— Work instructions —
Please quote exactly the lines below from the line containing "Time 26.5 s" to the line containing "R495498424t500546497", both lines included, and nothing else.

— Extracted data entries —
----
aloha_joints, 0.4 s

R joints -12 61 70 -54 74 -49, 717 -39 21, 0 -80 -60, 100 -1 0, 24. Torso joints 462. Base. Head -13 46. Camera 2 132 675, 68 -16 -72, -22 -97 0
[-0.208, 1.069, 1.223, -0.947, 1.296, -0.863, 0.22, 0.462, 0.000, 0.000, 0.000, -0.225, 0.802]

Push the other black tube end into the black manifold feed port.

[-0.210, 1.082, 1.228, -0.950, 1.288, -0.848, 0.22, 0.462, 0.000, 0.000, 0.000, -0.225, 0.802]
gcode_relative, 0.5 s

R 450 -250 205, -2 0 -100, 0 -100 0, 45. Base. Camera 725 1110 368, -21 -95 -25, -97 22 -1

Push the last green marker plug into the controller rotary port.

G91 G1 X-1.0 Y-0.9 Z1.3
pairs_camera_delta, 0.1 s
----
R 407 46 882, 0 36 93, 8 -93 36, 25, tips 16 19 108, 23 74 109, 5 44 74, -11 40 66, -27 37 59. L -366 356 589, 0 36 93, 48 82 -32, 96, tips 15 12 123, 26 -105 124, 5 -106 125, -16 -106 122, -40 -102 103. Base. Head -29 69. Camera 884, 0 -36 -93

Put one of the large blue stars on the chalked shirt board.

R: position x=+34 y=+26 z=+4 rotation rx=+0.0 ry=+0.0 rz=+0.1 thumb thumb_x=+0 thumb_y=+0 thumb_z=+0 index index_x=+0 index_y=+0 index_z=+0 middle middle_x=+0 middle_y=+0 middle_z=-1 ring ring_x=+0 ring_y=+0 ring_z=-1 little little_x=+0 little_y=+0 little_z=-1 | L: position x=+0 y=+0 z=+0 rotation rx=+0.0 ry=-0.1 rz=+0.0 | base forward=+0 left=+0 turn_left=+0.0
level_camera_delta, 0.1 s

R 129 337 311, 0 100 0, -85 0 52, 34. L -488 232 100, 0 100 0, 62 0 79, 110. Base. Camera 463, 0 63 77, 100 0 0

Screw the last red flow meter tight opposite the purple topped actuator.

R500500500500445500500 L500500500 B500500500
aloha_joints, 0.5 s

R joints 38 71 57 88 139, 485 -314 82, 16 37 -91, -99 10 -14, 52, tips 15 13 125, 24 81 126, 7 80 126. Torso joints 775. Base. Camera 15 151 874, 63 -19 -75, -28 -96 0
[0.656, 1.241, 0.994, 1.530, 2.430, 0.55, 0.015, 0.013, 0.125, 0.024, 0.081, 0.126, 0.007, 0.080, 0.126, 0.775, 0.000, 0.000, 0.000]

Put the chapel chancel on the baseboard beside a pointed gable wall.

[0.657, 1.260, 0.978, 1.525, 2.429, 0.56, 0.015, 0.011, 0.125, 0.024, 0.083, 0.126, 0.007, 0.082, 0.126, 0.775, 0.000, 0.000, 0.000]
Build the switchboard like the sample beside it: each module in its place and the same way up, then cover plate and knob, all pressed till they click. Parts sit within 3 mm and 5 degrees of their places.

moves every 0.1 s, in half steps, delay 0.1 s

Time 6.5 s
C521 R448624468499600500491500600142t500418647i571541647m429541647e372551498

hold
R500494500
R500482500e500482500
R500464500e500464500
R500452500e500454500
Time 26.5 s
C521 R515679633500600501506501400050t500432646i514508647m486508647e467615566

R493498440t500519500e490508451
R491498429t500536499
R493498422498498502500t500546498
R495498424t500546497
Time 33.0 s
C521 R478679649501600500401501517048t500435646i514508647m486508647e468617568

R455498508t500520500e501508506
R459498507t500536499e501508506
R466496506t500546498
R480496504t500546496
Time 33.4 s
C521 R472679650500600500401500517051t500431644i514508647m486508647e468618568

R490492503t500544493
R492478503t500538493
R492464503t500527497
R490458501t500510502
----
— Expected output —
Time 26.5 s
C521 R515679633500600501506501400050t500432646i514508647m486508647e467615566

R493498440t500519500e490508451
R491498429t500536499
R493498422498498502500t500546498
R495498424t500546497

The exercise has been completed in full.